The previously published data were then compared to those collected from cells labeled acutely with ProCho and PMA for 20 min, i.e., under a protocol using ProCho as a reporter of PLD activity. The distribution of alkynyl PC species resulting from PLD-mediated transphosphatidylation (Figure S2C) resembles that of natural PC from either those cells (Figure S2C) or cells receiving only PMA stimulation and no alcohol (Figure S2D). We also detected molecular masses corresponding to alkynyl ePCs from this PLD-selective ProCho labeling protocol, suggesting that this enigmatic class of lipids may be substrates of cellular PLDs (Figure S3C,D). Collectively, these mass spectrometry studies demonstrate that ProCho can report on two different lipid biosynthetic pathways and that the distribution of ProCho-containing lipids roughly mirrors that of the corresponding choline-containing lipid precursors.

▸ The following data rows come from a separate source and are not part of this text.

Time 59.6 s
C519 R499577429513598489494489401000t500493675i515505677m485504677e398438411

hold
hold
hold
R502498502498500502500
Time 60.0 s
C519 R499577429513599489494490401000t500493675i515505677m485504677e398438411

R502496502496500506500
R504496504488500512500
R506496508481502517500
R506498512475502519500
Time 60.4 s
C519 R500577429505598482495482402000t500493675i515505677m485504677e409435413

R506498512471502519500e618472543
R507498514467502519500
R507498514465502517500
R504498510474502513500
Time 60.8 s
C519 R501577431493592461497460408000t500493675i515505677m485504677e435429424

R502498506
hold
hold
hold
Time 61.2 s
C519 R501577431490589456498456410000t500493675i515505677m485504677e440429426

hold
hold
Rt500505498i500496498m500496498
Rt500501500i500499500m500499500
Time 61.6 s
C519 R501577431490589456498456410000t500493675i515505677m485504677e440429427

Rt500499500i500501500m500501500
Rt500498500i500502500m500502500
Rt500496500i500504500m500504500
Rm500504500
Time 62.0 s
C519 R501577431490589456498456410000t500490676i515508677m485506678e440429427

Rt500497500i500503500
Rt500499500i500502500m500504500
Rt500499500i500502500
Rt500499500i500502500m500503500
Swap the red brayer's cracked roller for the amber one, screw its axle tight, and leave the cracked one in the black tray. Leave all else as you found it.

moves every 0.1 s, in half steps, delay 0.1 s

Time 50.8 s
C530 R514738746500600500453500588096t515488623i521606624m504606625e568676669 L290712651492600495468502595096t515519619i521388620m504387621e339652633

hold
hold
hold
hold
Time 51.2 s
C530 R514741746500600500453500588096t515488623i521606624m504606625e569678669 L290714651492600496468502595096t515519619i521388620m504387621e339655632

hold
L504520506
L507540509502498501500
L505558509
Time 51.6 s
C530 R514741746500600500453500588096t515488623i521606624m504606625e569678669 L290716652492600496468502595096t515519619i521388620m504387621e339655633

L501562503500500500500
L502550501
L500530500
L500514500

Finally, we performed two-color imaging experiments using AzProp and ProCho under two different labeling conditions to validate the localization of the acutely stimulated, PLD-derived, ProCho signal and to simultaneously image PC biosynthesis and sites of PLD activity within cells. First, acute labeling with both AzProp and ProCho concomitant with PMA stimulation for 20 min, followed by sequential tagging of azidolipids by SPAAC with a BODIPY-cyclooctyne conjugate²⁵ (BODIPY-BCN) and then of alkynyl lipids by CuAAC with Az545, resulted in substantial colocalization of the fluorescent signals (Figure 4A,B). This high degree of colocalization was expected given that both alcohols are substrates of the same PLD isoforms under this labeling protocol. Second, we labeled cells with ProCho for 24 h to mark PC biosynthesis and subsequently labeled cells acutely with AzProp in the presence of PMA for 20 min to report on stimulated PLD activity. Again, following SPAAC and CuAAC tagging, we observed substantial colocalization (Figure 4C,D). This result fits well with the understanding that PC is the major substrate for cellular PLDs,⁶ whose activity is expected to correlate strongly with PC localization.

Figure 4.

Two-color imaging of PLD activity and PC biosynthesis with orthogonal chemical reporters. (A) Schematic for simultaneous, two-color labeling of PLD activity with AzProp and ProCho. (B) HeLa cells were treated with ProCho (100 μM), AzProp (750 μM), and PMA (100 nM) for 20 min, rinsed, labeled with BODIPY-BCN via SPAAC, fixed, tagged with Az488 via CuAAC, and imaged by confocal microscopy. (C) Schematic of two-color labeling of PC biosynthesis and PLD activity. (D) HeLa cells were treated with ProCho (100 μM) for 24 h to report on PC biosynthesis, rinsed, and then incubated in AzProp (1 mM) for 20 min followed by an additional 20 min incubation with PMA (100 nM) to report on stimulated PLD activity. Cells were then fixed, labeled via SPAAC and CuAAC, and imaged as in panel B. The merge image shows ProCho (magenta), AzProp (green), and DAPI (blue); colocalization of ProCho and AzProp appears white. Pearson correlation coefficients (R²) are provided to aid in interpreting colocalization of the two markers.

In summary, just as nature exploits the economy of common metabolic intermediates to efficiently diversify biosynthetic pathways, so can biochemists in the development of chemical probes to interrogate such pathways. Our results demonstrate that a simple alkynyl choline analogue can serve as a reporter of PMA-stimulated PLD activity or the biosynthesis of choline-containing phospholipids, by careful control of labeling conditions. Future applications may include its use to study flux through these pathways as stimulated by a variety of endogenous and exogenous agents. This property of a single alcohol to report on multiple biochemical pathways based on exposure time and activation state of the cell expands the ability to interrogate the dynamics of lipid synthesis and membrane biogenesis within cells and better understand the many roles that biological membranes and their lipid constituents play in cellular homeostasis. We propose that this dual functionality may extend to other choline analogues and potentially to bioorthogonally tagged metabolic precursors to other classes of lipids, metabolites, and macromolecules.